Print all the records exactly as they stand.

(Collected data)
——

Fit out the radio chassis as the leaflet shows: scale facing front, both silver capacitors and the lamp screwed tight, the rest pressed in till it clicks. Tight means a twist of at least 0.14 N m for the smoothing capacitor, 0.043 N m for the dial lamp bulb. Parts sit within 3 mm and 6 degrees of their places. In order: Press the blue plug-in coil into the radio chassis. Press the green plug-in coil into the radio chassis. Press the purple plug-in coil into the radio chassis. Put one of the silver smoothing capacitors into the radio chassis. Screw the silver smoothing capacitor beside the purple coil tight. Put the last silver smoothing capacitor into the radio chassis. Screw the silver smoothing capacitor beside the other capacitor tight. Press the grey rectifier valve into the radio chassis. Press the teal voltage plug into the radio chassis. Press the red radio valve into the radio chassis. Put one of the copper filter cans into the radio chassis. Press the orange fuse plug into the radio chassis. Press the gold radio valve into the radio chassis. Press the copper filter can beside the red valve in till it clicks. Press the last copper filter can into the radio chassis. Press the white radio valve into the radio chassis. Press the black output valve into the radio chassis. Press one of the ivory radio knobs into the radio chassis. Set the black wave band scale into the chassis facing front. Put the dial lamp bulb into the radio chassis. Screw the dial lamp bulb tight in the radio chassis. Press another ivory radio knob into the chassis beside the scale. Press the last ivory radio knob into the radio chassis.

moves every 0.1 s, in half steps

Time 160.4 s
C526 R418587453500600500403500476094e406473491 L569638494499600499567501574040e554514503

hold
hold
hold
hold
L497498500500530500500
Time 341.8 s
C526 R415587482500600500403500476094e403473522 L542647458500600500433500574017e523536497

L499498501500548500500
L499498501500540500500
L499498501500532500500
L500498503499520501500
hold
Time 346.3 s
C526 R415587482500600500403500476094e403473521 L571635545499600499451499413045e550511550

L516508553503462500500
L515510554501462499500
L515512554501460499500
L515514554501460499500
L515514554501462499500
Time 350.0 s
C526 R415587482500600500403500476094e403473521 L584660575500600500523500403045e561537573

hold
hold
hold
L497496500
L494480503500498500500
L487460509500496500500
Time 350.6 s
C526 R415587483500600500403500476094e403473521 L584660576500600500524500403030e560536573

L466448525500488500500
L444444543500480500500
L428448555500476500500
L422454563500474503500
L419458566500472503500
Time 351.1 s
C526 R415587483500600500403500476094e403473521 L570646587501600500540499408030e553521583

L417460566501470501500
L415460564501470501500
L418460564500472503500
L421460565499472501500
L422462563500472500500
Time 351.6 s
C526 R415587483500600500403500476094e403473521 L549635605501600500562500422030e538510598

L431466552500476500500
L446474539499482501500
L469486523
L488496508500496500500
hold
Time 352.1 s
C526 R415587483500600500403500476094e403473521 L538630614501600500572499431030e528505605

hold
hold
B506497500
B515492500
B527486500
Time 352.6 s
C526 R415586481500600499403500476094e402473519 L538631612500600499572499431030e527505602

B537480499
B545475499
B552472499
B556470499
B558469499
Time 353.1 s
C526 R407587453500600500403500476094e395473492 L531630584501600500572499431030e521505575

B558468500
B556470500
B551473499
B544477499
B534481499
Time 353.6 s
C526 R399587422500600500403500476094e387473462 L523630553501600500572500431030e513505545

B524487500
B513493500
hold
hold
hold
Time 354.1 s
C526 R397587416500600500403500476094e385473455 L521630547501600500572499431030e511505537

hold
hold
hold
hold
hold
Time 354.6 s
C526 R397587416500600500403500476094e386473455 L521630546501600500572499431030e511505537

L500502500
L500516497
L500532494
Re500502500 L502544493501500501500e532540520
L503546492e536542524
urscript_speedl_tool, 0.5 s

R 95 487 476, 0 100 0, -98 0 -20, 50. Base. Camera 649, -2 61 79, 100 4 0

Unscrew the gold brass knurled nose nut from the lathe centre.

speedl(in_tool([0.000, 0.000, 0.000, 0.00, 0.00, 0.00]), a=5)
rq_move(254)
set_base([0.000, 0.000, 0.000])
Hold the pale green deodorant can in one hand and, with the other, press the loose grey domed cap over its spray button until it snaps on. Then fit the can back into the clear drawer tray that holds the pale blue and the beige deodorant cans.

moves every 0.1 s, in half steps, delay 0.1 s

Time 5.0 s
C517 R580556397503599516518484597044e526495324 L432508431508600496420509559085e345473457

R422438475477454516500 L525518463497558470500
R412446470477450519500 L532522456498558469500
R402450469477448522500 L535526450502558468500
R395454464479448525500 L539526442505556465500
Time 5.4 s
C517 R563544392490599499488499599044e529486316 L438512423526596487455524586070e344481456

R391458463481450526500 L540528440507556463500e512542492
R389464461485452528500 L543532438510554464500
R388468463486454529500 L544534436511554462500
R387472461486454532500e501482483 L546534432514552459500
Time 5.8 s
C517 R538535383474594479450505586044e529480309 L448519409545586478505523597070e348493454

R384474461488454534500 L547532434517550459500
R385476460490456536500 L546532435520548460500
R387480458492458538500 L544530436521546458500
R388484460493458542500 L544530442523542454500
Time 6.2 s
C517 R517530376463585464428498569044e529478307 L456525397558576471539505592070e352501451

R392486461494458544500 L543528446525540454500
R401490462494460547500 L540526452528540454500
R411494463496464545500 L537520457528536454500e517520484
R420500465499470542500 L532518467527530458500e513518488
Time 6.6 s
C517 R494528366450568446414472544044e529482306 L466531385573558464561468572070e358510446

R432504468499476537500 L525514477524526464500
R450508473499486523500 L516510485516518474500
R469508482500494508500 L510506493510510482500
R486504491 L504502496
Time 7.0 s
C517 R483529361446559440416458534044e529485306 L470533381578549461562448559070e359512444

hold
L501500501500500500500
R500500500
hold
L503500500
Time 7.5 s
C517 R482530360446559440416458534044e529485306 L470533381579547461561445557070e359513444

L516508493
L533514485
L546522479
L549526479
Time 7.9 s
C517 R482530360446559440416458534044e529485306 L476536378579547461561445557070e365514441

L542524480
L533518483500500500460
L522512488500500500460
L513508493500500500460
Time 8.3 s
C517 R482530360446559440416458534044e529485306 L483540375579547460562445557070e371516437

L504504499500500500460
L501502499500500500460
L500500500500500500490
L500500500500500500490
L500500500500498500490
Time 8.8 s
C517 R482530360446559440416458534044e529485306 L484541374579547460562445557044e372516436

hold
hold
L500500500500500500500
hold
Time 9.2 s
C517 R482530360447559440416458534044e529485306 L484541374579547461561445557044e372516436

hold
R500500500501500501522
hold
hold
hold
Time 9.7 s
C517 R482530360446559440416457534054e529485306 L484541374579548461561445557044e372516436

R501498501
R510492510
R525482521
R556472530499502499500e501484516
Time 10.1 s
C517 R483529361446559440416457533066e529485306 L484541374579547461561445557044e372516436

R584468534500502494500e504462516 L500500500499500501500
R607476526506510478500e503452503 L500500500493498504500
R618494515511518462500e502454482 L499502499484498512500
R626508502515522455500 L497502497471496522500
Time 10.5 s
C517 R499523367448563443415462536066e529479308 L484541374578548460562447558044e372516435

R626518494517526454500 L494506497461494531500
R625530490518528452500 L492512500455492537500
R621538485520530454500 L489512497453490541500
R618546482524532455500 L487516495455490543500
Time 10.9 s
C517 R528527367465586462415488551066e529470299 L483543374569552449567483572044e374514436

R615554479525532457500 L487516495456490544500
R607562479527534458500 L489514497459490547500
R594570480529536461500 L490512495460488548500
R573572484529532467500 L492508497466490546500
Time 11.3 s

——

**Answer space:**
Fit out the radio chassis as the leaflet shows: scale facing front, both silver capacitors and the lamp screwed tight, the rest pressed in till it clicks. Tight means a twist of at least 0.14 N m for the smoothing capacitor, 0.043 N m for the dial lamp bulb. Parts sit within 3 mm and 6 degrees of their places. In order: Press the blue plug-in coil into the radio chassis. Press the green plug-in coil into the radio chassis. Press the purple plug-in coil into the radio chassis. Put one of the silver smoothing capacitors into the radio chassis. Screw the silver smoothing capacitor beside the purple coil tight. Put the last silver smoothing capacitor into the radio chassis. Screw the silver smoothing capacitor beside the other capacitor tight. Press the grey rectifier valve into the radio chassis. Press the teal voltage plug into the radio chassis. Press the red radio valve into the radio chassis. Put one of the copper filter cans into the radio chassis. Press the orange fuse plug into the radio chassis. Press the gold radio valve into the radio chassis. Press the copper filter can beside the red valve in till it clicks. Press the last copper filter can into the radio chassis. Press the white radio valve into the radio chassis. Press the black output valve into the radio chassis. Press one of the ivory radio knobs into the radio chassis. Set the black wave band scale into the chassis facing front. Put the dial lamp bulb into the radio chassis. Screw the dial lamp bulb tight in the radio chassis. Press another ivory radio knob into the chassis beside the scale. Press the last ivory radio knob into the radio chassis.

moves every 0.1 s, in half steps

Time 160.4 s
C526 R418587453500600500403500476094e406473491 L569638494499600499567501574040e554514503

hold
hold
hold
hold
L497498500500530500500
Time 341.8 s
C526 R415587482500600500403500476094e403473522 L542647458500600500433500574017e523536497

L499498501500548500500
L499498501500540500500
L499498501500532500500
L500498503499520501500
hold
Time 346.3 s
C526 R415587482500600500403500476094e403473521 L571635545499600499451499413045e550511550

L516508553503462500500
L515510554501462499500
L515512554501460499500
L515514554501460499500
L515514554501462499500
Time 350.0 s
C526 R415587482500600500403500476094e403473521 L584660575500600500523500403045e561537573

hold
hold
hold
L497496500
L494480503500498500500
L487460509500496500500
Time 350.6 s
C526 R415587483500600500403500476094e403473521 L584660576500600500524500403030e560536573

L466448525500488500500
L444444543500480500500
L428448555500476500500
L422454563500474503500
L419458566500472503500
Time 351.1 s
C526 R415587483500600500403500476094e403473521 L570646587501600500540499408030e553521583

L417460566501470501500
L415460564501470501500
L418460564500472503500
L421460565499472501500
L422462563500472500500
Time 351.6 s
C526 R415587483500600500403500476094e403473521 L549635605501600500562500422030e538510598

L431466552500476500500
L446474539499482501500
L469486523
L488496508500496500500
hold
Time 352.1 s
C526 R415587483500600500403500476094e403473521 L538630614501600500572499431030e528505605

hold
hold
B506497500
B515492500
B527486500
Time 352.6 s
C526 R415586481500600499403500476094e402473519 L538631612500600499572499431030e527505602

B537480499
B545475499
B552472499
B556470499
B558469499
Time 353.1 s
C526 R407587453500600500403500476094e395473492 L531630584501600500572499431030e521505575

B558468500
B556470500
B551473499
B544477499
B534481499
Time 353.6 s
C526 R399587422500600500403500476094e387473462 L523630553501600500572500431030e513505545

B524487500
B513493500
hold
hold
hold
Time 354.1 s
C526 R397587416500600500403500476094e385473455 L521630547501600500572499431030e511505537

hold
hold
hold
hold
hold
Time 354.6 s
C526 R397587416500600500403500476094e386473455 L521630546501600500572499431030e511505537

L500502500
L500516497
L500532494
Re500502500 L502544493501500501500e532540520
L503546492e536542524
urscript_speedl_tool, 0.5 s

R 95 487 476, 0 100 0, -98 0 -20, 50. Base. Camera 649, -2 61 79, 100 4 0

Unscrew the gold brass knurled nose nut from the lathe centre.

speedl(in_tool([0.000, 0.000, 0.000, 0.00, 0.00, 0.00]), a=5)
rq_move(254)
set_base([0.000, 0.000, 0.000])
Hold the pale green deodorant can in one hand and, with the other, press the loose grey domed cap over its spray button until it snaps on. Then fit the can back into the clear drawer tray that holds the pale blue and the beige deodorant cans.

moves every 0.1 s, in half steps, delay 0.1 s

Time 5.0 s
C517 R580556397503599516518484597044e526495324 L432508431508600496420509559085e345473457

R422438475477454516500 L525518463497558470500
R412446470477450519500 L532522456498558469500
R402450469477448522500 L535526450502558468500
R395454464479448525500 L539526442505556465500
Time 5.4 s
C517 R563544392490599499488499599044e529486316 L438512423526596487455524586070e344481456

R391458463481450526500 L540528440507556463500e512542492
R389464461485452528500 L543532438510554464500
R388468463486454529500 L544534436511554462500
R387472461486454532500e501482483 L546534432514552459500
Time 5.8 s
C517 R538535383474594479450505586044e529480309 L448519409545586478505523597070e348493454

R384474461488454534500 L547532434517550459500
R385476460490456536500 L546532435520548460500
R387480458492458538500 L544530436521546458500
R388484460493458542500 L544530442523542454500
Time 6.2 s
C517 R517530376463585464428498569044e529478307 L456525397558576471539505592070e352501451

R392486461494458544500 L543528446525540454500
R401490462494460547500 L540526452528540454500
R411494463496464545500 L537520457528536454500e517520484
R420500465499470542500 L532518467527530458500e513518488
Time 6.6 s
C517 R494528366450568446414472544044e529482306 L466531385573558464561468572070e358510446

R432504468499476537500 L525514477524526464500
R450508473499486523500 L516510485516518474500
R469508482500494508500 L510506493510510482500
R486504491 L504502496
Time 7.0 s
C517 R483529361446559440416458534044e529485306 L470533381578549461562448559070e359512444

hold
L501500501500500500500
R500500500
hold
L503500500
Time 7.5 s
C517 R482530360446559440416458534044e529485306 L470533381579547461561445557070e359513444

L516508493
L533514485
L546522479
L549526479
Time 7.9 s
C517 R482530360446559440416458534044e529485306 L476536378579547461561445557070e365514441

L542524480
L533518483500500500460
L522512488500500500460
L513508493500500500460
Time 8.3 s
C517 R482530360446559440416458534044e529485306 L483540375579547460562445557070e371516437

L504504499500500500460
L501502499500500500460
L500500500500500500490
L500500500500500500490
L500500500500498500490
Time 8.8 s
C517 R482530360446559440416458534044e529485306 L484541374579547460562445557044e372516436

hold
hold
L500500500500500500500
hold
Time 9.2 s
C517 R482530360447559440416458534044e529485306 L484541374579547461561445557044e372516436

hold
R500500500501500501522
hold
hold
hold
Time 9.7 s
C517 R482530360446559440416457534054e529485306 L484541374579548461561445557044e372516436

R501498501
R510492510
R525482521
R556472530499502499500e501484516
Time 10.1 s
C517 R483529361446559440416457533066e529485306 L484541374579547461561445557044e372516436

R584468534500502494500e504462516 L500500500499500501500
R607476526506510478500e503452503 L500500500493498504500
R618494515511518462500e502454482 L499502499484498512500
R626508502515522455500 L497502497471496522500
Time 10.5 s
C517 R499523367448563443415462536066e529479308 L484541374578548460562447558044e372516435

R626518494517526454500 L494506497461494531500
R625530490518528452500 L492512500455492537500
R621538485520530454500 L489512497453490541500
R618546482524532455500 L487516495455490543500
Time 10.9 s
C517 R528527367465586462415488551066e529470299 L483543374569552449567483572044e374514436

R615554479525532457500 L487516495456490544500
R607562479527534458500 L489514497459490547500
R594570480529536461500 L490512495460488548500
R573572484529532467500 L492508497466490546500
Time 11.3 s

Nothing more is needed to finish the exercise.